Europe and the western world are continuing to be plagued by banking difficulties and debt. This is added to by a growing possibility of another winter of discontent by the British trade union movement. With this backdrop, it seems high time to give some thoughts on left wing politics. So where better to start then by musing about the fundamental concepts of left wing politics: Communism, Socialism and Marxism. In fact it may be easier to boil down these three concepts into one which encapsulates them all: Socialism. The reason is that the term Socialism, and by extension the concept of the Socialist, have become increasingly confused and generalised since the time of Karl Marx. There has been the USSR, Union of Soviet Socialist Republics, the Nazi party, which is an abbreviation for the National Socialist Worker's Party (Nationalsozialistische Deutsche Arbeiterpartei in Deutsch) and various 'democratic Socialist' parties. Each of these entities have used the term 'Socialist' in some form or another, but with widely differing concepts of what it is to be a Socialist.
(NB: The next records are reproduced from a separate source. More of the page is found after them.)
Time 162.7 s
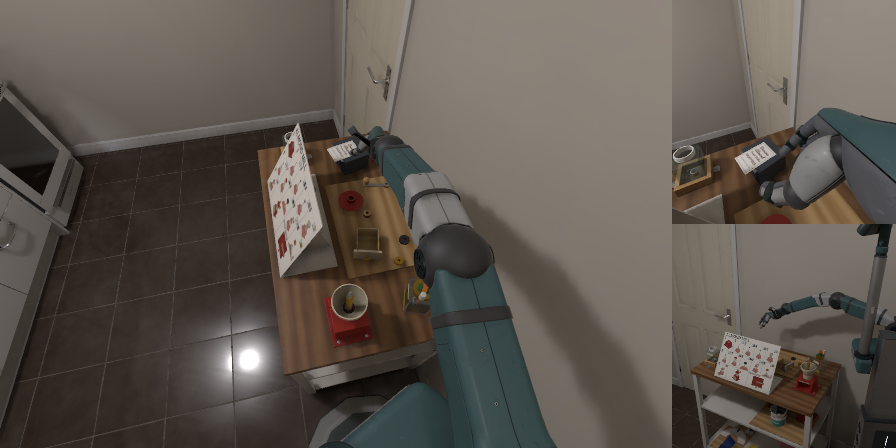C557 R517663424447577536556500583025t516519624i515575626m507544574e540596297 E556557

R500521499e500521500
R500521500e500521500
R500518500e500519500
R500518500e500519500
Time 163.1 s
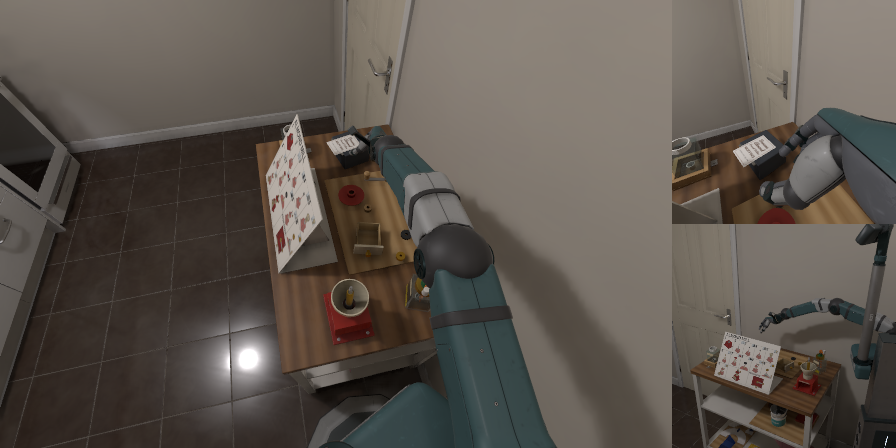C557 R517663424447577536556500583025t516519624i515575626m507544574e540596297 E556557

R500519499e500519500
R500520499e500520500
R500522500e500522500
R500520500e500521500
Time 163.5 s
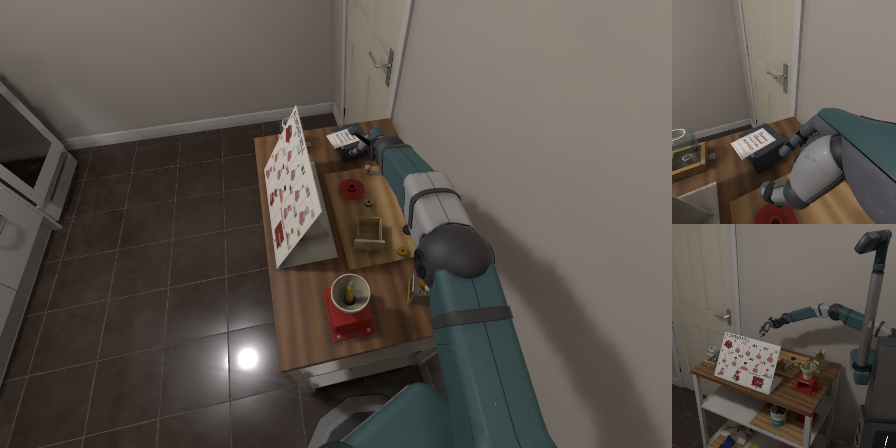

Consequently, it is possible to say that Socialism, Marxism and Communism are all but interchangeable as conceptual ideas. At their fundamental cores, they all believe that it is possible to artificially create a society of people who are all equal in wealth and means. They believe that free trade is oppressive and creates a system of proletariat and bourgeois. They believe the bourgeois (wealthy business owners) and petite Bourgeoisie (small business owners) are deliberately attempting to force down the wages of the proletariat (the working classes). Socialists and Marxists, to varying degrees, believe that free enterprise can be tamed or even destroyed and with it class difference. Revolution is encouraged by some Marxists in order to create a 'dictatorship of the proletariat' followed by a disintegration of the state. The withering away of the state has never, however, been witnessed in reality, with perhaps the exception of Somalia, although this country does, at least in an official capacity, have a government - even if it does only control Mogadishu, the capital.
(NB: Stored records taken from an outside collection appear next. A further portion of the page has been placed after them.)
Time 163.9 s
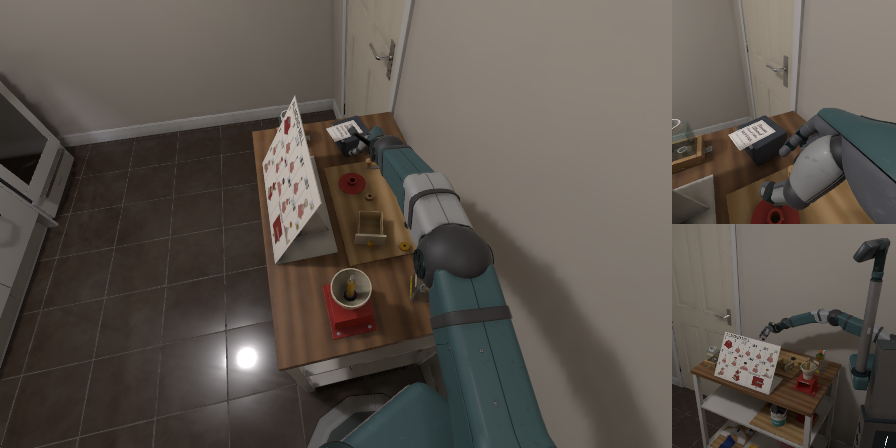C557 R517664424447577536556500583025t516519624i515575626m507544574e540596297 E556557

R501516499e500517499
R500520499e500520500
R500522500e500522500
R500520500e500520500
However, it seems that this whole argument goes against the fundamentals of nature. The world operates according to the law of 'survival of the fittest', more commonly known as Darwin's theory of natural selection. Regardless of how much we try to persuade ourselves that we do not, we are always looking after our own vested interests and those of our family before those of anyone else. It is innate and built into the way we are and act.
The other founding assertion by Marxists is that a system of 'from each according to his ability, to each according to his need' should be the founding economic principal of a state, and that the concept should spread to all countries. This concept is based on the idea that 'capital is reckless of the health or length of life of the labourer, unless under compulsion from society'. This last idea coincidently seems to be a reason often sited by those in favour of a strong trade union presence within an economy. However, it seems this interpretation is flawed: after all, what is the point of a business without customers having the ability to purchase the goods that are produced? Far from being in the interest of companies to reduce wages and maximise profits, it is in their interest to keep wages buoyant if, perhaps, for no other reason than that it causes a multiplier effect and means they can sell more products.
Hardline Marxist and Socialist economics suggests the abolision of the state and money and public ownership of the factors of production should be the desired political economic aims. Marxist economists are, therefore, effectively only proposing an elaborate form of subsistence bartering: one sheep for two cows etc: this is the only conceivable way of abolishing a market economy. Money is a store of labour, as pointed out by Adam Smith in the Wealth of Nations. However, by exchanging manufacteured goods instead of receiving a wage you bypass an employers ability to make a profit from their endeavour. Therefore the reality is that there has never been a truly Marxist government. So far, every country that has attempted to create a Communist system of government, with perhaps the exception of North Korea, has been found wanting and had to resort to at least some kind of Capitalist model in order to appropriate goods in a market economy. Almost 200 years after Karl Marx's birth in 1818, the high hopes of many of the pioneers of the Socialist and Marxist ideology seem to fallen short of their aspirations. Many have come to the realisation that a politcal economy model that rejects market intervention completely has not been found. There will always be discussions about the best politcal economic model: whilst every system, Capitalism, Socialism and Marxism, has its merits, for the time being at least it would seem that Capitalism is the least bad option.